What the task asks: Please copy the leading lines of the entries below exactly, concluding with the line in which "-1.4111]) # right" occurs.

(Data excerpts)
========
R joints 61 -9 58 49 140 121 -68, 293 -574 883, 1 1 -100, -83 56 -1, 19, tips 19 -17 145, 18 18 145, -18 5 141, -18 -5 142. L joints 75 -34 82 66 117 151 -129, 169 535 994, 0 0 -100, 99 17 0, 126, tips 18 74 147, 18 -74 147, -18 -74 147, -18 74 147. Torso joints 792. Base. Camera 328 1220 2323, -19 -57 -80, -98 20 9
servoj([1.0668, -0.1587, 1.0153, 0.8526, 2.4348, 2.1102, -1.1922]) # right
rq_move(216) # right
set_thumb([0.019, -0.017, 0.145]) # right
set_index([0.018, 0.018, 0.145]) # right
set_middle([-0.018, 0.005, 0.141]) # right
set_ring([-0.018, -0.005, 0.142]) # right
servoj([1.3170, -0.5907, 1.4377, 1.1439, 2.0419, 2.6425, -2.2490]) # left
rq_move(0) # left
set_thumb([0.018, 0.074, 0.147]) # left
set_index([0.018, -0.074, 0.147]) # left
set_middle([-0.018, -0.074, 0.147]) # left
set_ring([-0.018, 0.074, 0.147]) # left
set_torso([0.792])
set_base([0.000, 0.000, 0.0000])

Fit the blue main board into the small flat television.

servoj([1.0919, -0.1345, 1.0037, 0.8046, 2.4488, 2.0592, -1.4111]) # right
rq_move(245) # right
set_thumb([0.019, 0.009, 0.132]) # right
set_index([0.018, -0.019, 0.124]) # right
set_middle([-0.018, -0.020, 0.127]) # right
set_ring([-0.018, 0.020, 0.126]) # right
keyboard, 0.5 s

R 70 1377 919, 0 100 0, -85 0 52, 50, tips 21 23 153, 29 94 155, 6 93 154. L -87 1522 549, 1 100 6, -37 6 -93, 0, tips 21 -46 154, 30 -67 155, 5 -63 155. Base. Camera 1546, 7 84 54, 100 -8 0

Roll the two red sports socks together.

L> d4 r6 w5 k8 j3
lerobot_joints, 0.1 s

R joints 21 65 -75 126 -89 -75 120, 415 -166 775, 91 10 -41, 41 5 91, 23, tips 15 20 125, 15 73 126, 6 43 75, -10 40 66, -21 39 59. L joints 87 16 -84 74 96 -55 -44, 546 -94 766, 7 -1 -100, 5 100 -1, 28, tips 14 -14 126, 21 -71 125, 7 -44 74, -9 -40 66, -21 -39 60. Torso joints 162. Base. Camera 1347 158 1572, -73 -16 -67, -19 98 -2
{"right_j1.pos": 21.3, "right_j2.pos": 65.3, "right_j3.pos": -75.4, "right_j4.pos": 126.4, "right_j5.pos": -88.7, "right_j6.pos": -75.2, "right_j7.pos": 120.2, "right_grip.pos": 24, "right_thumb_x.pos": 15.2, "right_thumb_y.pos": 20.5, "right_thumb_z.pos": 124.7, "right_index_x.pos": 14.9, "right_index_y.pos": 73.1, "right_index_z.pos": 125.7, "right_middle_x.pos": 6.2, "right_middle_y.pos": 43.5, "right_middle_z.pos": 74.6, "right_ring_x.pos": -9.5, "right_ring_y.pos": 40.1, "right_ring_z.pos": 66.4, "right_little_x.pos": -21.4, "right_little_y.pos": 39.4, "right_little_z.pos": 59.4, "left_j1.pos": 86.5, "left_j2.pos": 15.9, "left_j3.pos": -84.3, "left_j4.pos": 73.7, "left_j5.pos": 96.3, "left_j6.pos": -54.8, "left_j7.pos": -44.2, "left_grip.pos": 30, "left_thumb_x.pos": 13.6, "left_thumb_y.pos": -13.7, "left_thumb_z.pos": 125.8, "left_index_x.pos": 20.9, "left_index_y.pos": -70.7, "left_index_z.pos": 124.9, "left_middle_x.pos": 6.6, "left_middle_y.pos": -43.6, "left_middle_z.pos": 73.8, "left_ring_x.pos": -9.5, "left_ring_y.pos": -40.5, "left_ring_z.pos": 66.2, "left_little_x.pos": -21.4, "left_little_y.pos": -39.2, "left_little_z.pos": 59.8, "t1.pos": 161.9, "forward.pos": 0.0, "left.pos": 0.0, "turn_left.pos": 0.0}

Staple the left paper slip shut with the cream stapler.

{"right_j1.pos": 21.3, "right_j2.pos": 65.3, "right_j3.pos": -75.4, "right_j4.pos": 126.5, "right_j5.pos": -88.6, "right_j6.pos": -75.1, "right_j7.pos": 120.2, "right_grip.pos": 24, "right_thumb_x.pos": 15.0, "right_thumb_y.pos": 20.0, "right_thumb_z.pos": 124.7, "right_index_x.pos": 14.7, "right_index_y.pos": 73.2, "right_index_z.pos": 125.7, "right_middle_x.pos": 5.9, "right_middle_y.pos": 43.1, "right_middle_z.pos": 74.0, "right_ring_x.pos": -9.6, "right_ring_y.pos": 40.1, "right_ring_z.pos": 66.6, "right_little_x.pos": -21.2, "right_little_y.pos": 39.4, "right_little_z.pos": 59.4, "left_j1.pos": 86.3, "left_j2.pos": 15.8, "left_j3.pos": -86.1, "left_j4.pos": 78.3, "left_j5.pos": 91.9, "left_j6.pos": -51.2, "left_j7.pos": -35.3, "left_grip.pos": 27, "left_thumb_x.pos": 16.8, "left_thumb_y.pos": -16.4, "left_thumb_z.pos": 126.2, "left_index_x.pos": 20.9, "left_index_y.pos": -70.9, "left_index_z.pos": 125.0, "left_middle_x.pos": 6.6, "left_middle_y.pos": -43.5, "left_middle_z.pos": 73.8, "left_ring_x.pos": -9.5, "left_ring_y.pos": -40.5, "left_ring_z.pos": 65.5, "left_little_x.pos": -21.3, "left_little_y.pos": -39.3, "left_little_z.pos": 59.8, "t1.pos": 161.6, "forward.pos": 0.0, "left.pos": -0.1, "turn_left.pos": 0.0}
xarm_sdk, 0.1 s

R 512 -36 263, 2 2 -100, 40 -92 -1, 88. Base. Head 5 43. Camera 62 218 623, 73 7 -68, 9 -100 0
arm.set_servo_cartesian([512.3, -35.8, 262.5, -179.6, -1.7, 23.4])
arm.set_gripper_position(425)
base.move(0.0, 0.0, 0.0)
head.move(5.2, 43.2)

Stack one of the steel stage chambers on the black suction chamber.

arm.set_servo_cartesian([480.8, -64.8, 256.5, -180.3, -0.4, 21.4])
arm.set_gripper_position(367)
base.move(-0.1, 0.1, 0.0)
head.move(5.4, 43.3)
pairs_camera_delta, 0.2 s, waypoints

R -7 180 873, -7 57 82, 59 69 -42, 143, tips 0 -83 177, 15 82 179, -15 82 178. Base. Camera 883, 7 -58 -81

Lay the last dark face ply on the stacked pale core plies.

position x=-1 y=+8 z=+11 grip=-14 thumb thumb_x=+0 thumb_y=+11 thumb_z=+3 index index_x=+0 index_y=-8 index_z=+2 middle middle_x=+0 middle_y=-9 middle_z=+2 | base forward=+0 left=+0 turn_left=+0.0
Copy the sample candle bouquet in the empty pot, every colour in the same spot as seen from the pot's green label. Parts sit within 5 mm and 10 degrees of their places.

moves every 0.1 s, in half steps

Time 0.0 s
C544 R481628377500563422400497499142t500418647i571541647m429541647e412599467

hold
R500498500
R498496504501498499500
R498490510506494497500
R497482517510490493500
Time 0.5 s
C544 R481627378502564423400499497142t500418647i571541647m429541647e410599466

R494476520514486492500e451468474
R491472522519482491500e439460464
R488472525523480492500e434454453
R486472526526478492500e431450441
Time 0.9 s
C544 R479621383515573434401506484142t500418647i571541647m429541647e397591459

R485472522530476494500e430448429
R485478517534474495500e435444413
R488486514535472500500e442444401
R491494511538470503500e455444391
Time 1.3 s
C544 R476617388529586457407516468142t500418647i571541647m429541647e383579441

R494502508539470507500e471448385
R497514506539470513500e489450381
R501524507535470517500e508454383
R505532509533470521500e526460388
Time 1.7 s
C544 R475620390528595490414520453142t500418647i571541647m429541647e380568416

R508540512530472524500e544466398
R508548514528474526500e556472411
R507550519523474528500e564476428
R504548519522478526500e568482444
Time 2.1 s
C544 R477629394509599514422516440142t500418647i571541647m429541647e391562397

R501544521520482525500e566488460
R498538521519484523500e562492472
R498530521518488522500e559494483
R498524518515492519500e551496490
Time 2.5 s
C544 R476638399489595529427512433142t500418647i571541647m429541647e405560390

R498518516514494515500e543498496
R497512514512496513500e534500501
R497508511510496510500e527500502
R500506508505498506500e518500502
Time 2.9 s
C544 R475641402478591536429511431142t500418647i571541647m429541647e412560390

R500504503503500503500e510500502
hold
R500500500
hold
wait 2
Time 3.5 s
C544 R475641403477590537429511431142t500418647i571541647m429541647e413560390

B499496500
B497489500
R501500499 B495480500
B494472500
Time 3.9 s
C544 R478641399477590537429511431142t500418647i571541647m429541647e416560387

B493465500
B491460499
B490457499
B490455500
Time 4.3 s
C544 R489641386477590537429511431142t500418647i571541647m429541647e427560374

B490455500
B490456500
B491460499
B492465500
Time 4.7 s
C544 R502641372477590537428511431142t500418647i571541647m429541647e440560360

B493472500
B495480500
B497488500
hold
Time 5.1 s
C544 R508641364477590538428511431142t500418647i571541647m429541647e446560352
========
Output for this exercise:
R joints 61 -9 58 49 140 121 -68, 293 -574 883, 1 1 -100, -83 56 -1, 19, tips 19 -17 145, 18 18 145, -18 5 141, -18 -5 142. L joints 75 -34 82 66 117 151 -129, 169 535 994, 0 0 -100, 99 17 0, 126, tips 18 74 147, 18 -74 147, -18 -74 147, -18 74 147. Torso joints 792. Base. Camera 328 1220 2323, -19 -57 -80, -98 20 9
servoj([1.0668, -0.1587, 1.0153, 0.8526, 2.4348, 2.1102, -1.1922]) # right
rq_move(216) # right
set_thumb([0.019, -0.017, 0.145]) # right
set_index([0.018, 0.018, 0.145]) # right
set_middle([-0.018, 0.005, 0.141]) # right
set_ring([-0.018, -0.005, 0.142]) # right
servoj([1.3170, -0.5907, 1.4377, 1.1439, 2.0419, 2.6425, -2.2490]) # left
rq_move(0) # left
set_thumb([0.018, 0.074, 0.147]) # left
set_index([0.018, -0.074, 0.147]) # left
set_middle([-0.018, -0.074, 0.147]) # left
set_ring([-0.018, 0.074, 0.147]) # left
set_torso([0.792])
set_base([0.000, 0.000, 0.0000])

Fit the blue main board into the small flat television.

servoj([1.0919, -0.1345, 1.0037, 0.8046, 2.4488, 2.0592, -1.4111]) # right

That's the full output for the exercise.